Ich wüsste ja einen Text, der widerspiegelt, wie ich die Sache empfinde. Ein Text von Ernesto Cardenal, dem nicaraguanischen Priester, Revolutionär, Mystiker, Dichter. Im Januar war er 90 geworden. In Lobeda in den 80er Jahren mit Peter Zimmermann, da haben wir uns viel mit Nicaragua beschäftigt – auch mit Hoffnungen für uns. Dass es möglich sein könnte, eine gerechte Gesellschaft zu schaffen ohne die Diktatur der Dummheit, wie wir sie erlebt haben. Ein Staat, der jemanden wie Cardenal zum Kulturminister macht, das war nach unserem Herzen.

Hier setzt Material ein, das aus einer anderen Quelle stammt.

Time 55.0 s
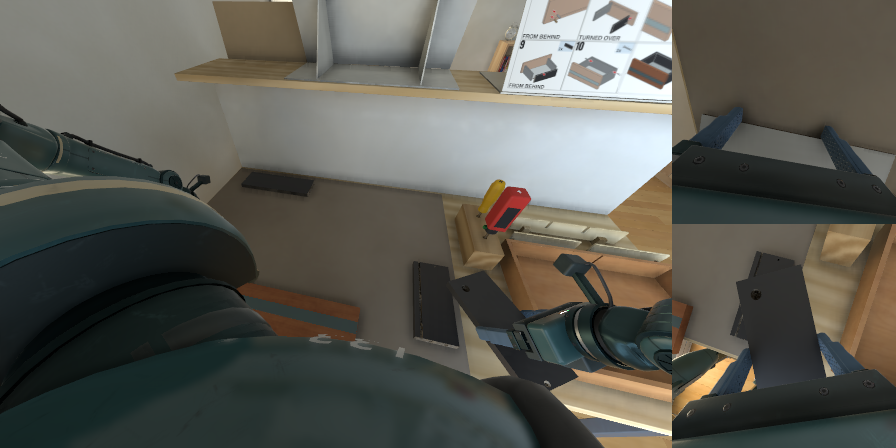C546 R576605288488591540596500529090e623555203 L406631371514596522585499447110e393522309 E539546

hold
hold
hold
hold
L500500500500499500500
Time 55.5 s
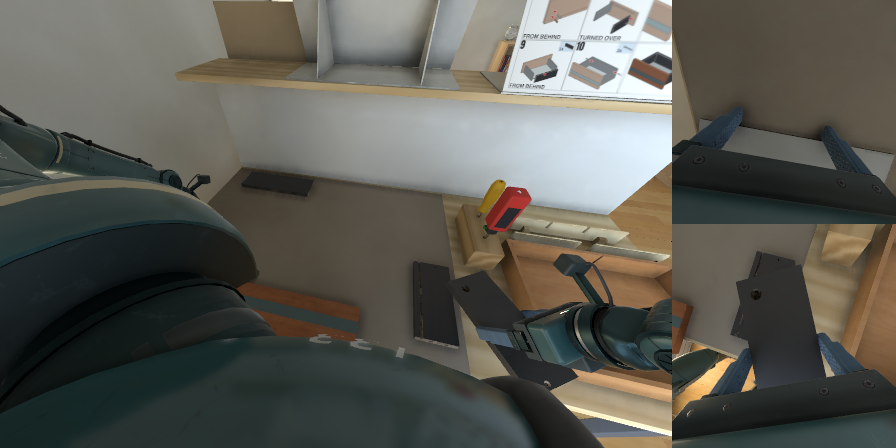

Damals ist mir der Text untergekommen. Nicht in einem Buch, sondern irgendwo auf einem Zettel. Über den Durst der Menschen. Dass in jedem Menschen ein Durst ist, eine Sehnsucht. Es war ein starker Text. Ich habe ihn nie vergessen, aber ich hab ihn nie wieder gefunden.
Aber man kann es ja versuchen. Ich schlage im Katalog der Bibliothek von Queen’s Ernesto Cardenal nach. Drei Bücher von ihm gibt es hier. Zwei sind das „Evangelium von Solentiname“. Cardenal hatte 1966, mitten unter der Diktatur von Somoza, auf einer Insel namens Solentiname eine Gemeinschaft gegründet, wo sie gemeinsam die Bibel neu gelesen haben. Diese Bibelgespräche sind aufgezeichnet worden und in zwei Bänden veröffentlicht. Das dritte Buch hieß „Love“.
Ich geh runter in die Bibliothek und suche es. Schlag das Inhaltsverzeichnis auf. 43 kurze Prosatexte – und der zweite ist überschrieben: „Thirst“, „Durst“. Das war es!
Dieser Durst, den alle Wesen spüren, ist die Liebe Gottes.
Um dieser Liebe willen werden alle Verbrechen begangen, alle Kriege gekämpft, um ihretwillen lieben und hassen Menschen einander. Um dieser Liebe willen erklimmen Menschen die Berge, tauchen in die Tiefen des Ozeans; sie herrschen und intrigieren und bauen und schreiben und singen und weinen und lieben. Jede menschliche Handlung, jede Sünde, ist eine Suche nach Gott. Aber manchmal wird sie gesucht, wo sie nicht gefunden werden kann. Daher Augustinus: „Suche, was du suchst, aber nicht wo du es suchst.“
Die Gier des Diktators nach Macht, Geld und Eigentum ist Liebe zu Gott. Der Liebende, der seinen Weg zu der Haus der Geliebten findet, der Entdecker, der Geschäftsmann, der Agitator, der Künstler und der kontemplative Mönch – alle suchen sie dasselbe. Den Himmel.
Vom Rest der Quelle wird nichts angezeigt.